License Agreement with Alexion
In September 2019, through the company’s subsidiary Eidos, the company entered into a license agreement (the ‘Eidos-Alexion License Agreement’), with Alexion Pharma International Operations Unlimited Company, a subsidiary of Alexion Pharmaceuticals, Inc. (together, ‘Alexion’), to develop and commercialize Beyonttra in Japan.
Under the terms of the Eidos-Alexion License Agreement, Eidos granted Alexion an exclusive license to certain of the company’s intellectual property rights to develop, manufacture and commercialize Beyonttra in Japan.
License Agreement with the Board of Trustees of the Leland Stanford Junior University
In April 2016, through Eidos, the company entered into an exclusive license agreement with Stanford for rights relating to novel transthyretin aggregation inhibitors. Under the company’s agreement, Stanford has granted it an exclusive worldwide license to make, use and sell products that are covered by the licensed patent rights.
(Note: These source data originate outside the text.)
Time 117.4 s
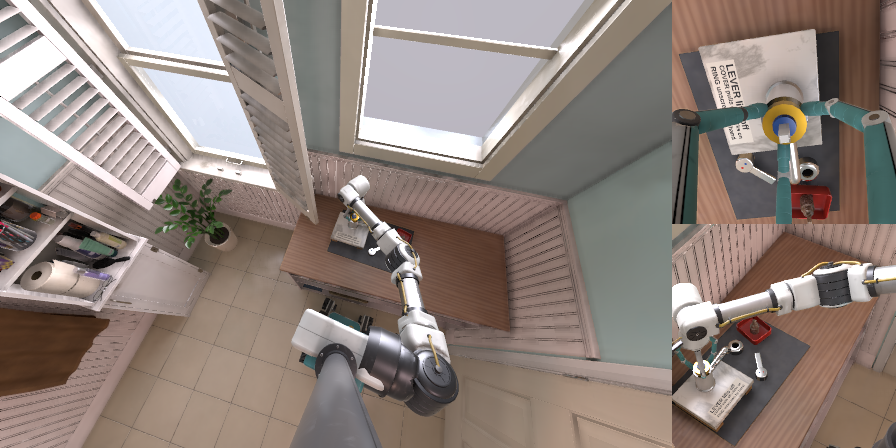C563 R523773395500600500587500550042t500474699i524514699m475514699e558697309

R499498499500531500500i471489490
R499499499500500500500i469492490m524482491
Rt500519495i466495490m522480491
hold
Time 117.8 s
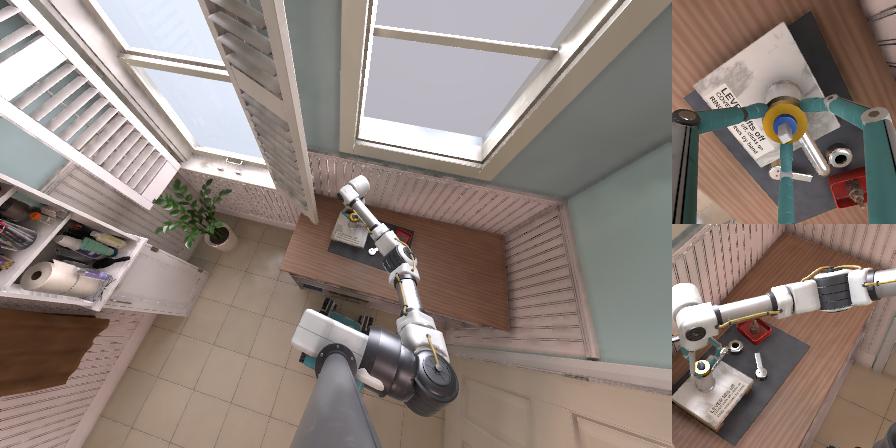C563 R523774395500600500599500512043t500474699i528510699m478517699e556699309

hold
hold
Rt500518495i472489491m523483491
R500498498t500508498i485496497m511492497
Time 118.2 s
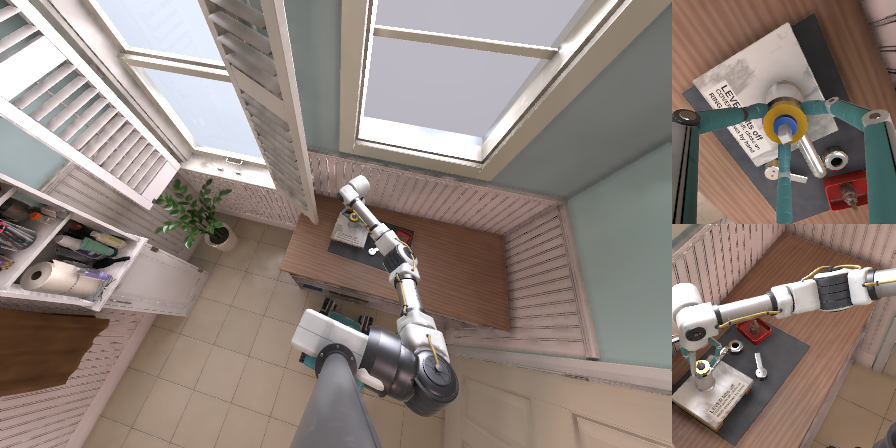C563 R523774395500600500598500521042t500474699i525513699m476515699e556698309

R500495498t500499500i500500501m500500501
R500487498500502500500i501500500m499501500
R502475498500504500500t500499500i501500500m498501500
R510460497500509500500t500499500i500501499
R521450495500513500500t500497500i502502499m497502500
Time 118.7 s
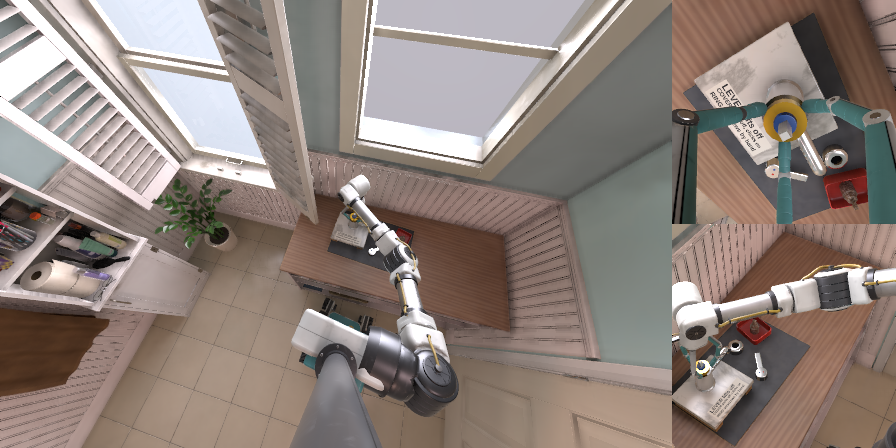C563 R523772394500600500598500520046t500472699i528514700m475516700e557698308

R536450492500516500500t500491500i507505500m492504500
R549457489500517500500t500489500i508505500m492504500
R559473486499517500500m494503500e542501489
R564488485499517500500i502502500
Under the license agreement with Stanford, the company is obligated to use commercially reasonable efforts to develop, manufacture, and commercialize at least one licensed product; to develop markets for such licensed products; and to meet certain development milestones as agreed upon between the company and Stanford.
Infigratinib
License Agreement with Novartis International Pharmaceutical Ltd.
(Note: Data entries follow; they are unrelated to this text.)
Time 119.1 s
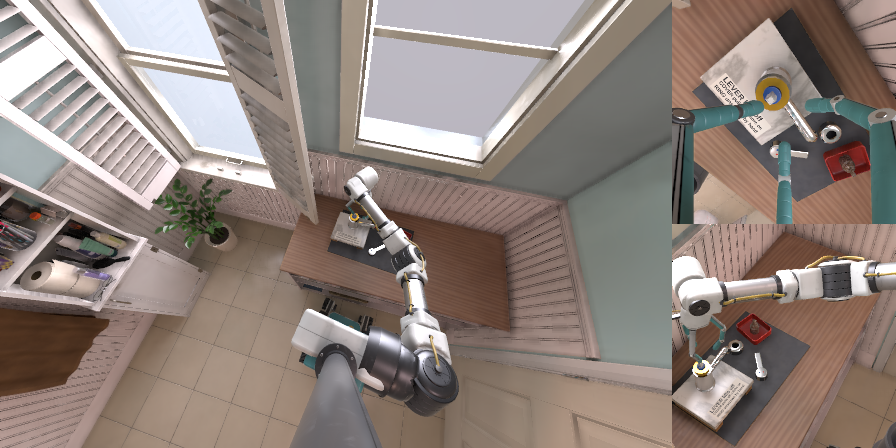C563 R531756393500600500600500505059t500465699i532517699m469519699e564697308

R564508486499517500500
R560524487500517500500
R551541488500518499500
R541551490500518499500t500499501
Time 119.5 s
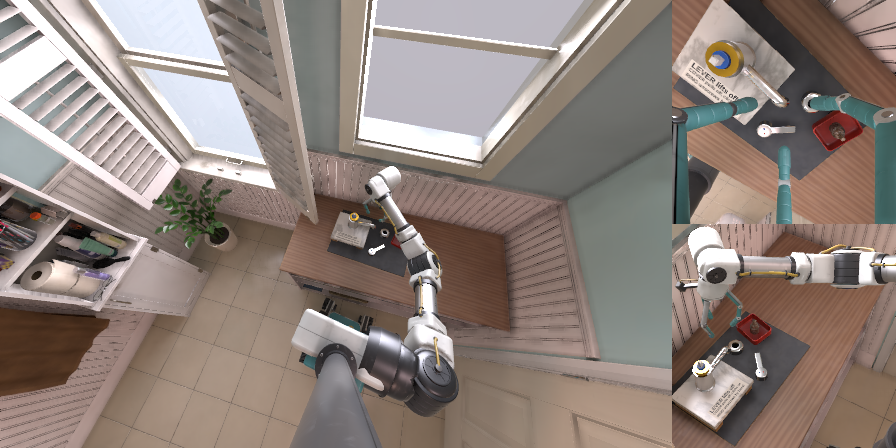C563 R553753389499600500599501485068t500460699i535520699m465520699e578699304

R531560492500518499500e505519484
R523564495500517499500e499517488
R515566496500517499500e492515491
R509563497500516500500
In January 2018, through the company’s subsidiary QED, it entered into a license agreement with Novartis International Pharmaceutical Ltd. (‘Novartis’), for certain intellectual property rights, including patents and know-how, related to infigratinib for the treatment of patients with FGFR-driven diseases, including CCA, UC and achondroplasia. the company refers to this agreement as the Novartis License.
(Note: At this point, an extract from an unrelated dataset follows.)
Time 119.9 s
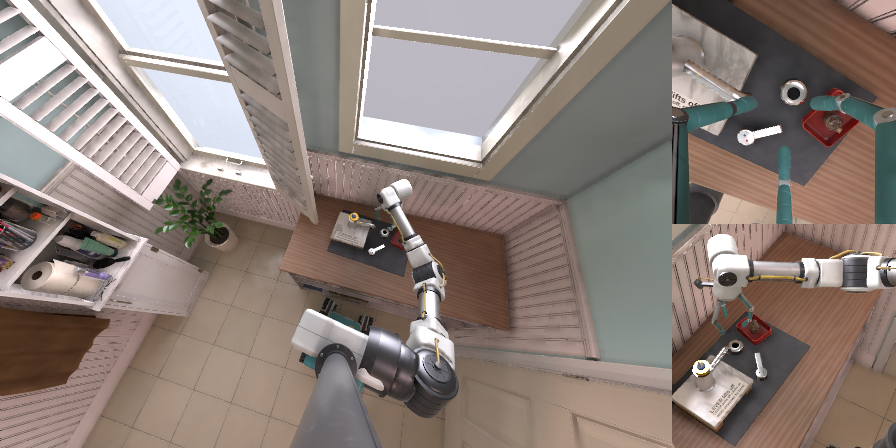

The license grant to the company includes the right to sublicense through multiple tiers. The company also has certain rights to intellectual property licensed to Novartis’ affiliate under a materials transfer agreement with a third party.
The Novartis License is subject to Novartis’ existing obligations to supply a third party with infigratinib to support the third party’s clinical trials, and the company has an ongoing obligation to inform Novartis the company’s or its sublicensees’ intent to seek regulatory approval for and commercialize infigratinib for various indications, with potential reversionary rights to Novartis in the event of a subsequent decision not to seek regulatory approval and commercialization, or a determination by Novartis that it has failed to sufficiently pursue regulatory approval and commercialization, for Novartis to grant such third party limited rights to develop and commercialize infigratinib.
Under the Novartis License, the company is required to use commercially reasonable efforts to develop infigratinib, and to obtain regulatory approval for and commercialize infigratinib in the United States and the European Union.
Government Regulation
The company's product candidates must be approved by the FDA through either a New Drug Application, or NDA or a Biologics License Application, or BLA, process before they legally marketed in the United States.
History
BridgeBio Pharma, Inc., a Delaware corporation, was founded in 2015. The company was incorporated in 2019.